A consulta não é apenas uma conversa. A consulta é para que a comunidade entenda o que está sendo consultado e participe das discussões, para tomar a decisão melhor para o povo Noke Ko’í. Como nossa Terra Indígena é próxima da cidade, é uma terra cortada pela BR 364, temos enfrentado muitos problemas. Mas estamos com disposição para resolver os problemas internos, ou externos.

Nosso Protocolo foi construído em duas oficinas, que foram realizadas em agosto e dezembro de 2019. Entre as oficinas aconteceram as reuniões comunitárias, para discutir um pouco mais sobre como o povo Noke Ko’í quer ser consultado. As oficinas foram coordenadas pela Comissão Indígena de Elaboração do Protocolo de Consulta. Foi muito bom esse momento de construção. Participaram das oficinas representantes das sete aldeias.

Por acreditar que a consulta vai ajudar meu povo, eu conversei com a CPI-Acre e com a RCA para que apoiassem essas oficinas.

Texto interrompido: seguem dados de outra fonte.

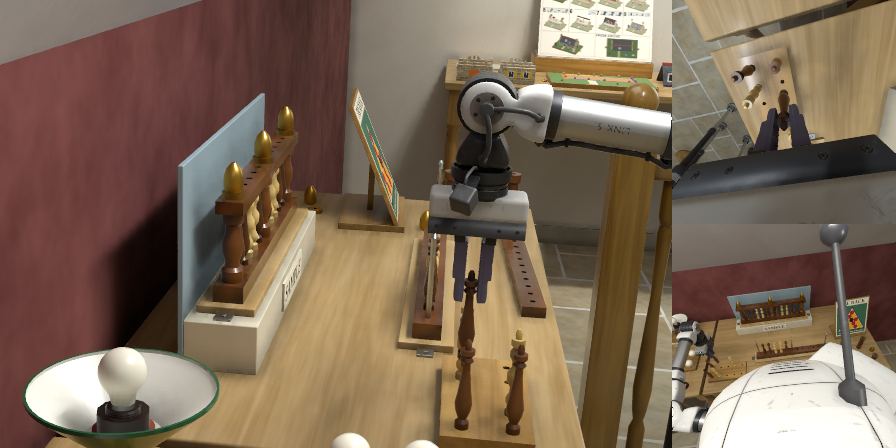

A professora da CPI-Acre veio fazer as oficinas na nossa Terra Indígena. Em Cruzeiro do Sul convidamos a Funai e a Defensoria Pública Estadual – Núcleo de Cruzeiro do Sul, que também participaram.

Tivemos que paralisar por causa da minha saúde e da pandemia do Coronavírus. Mas agora recuperei minha saúde e posso acompanhar todos os passos, até ter o Protocolo da Terra Indígena Campinas Katukina, povo Noke Ko’í, finalizado e imprenso.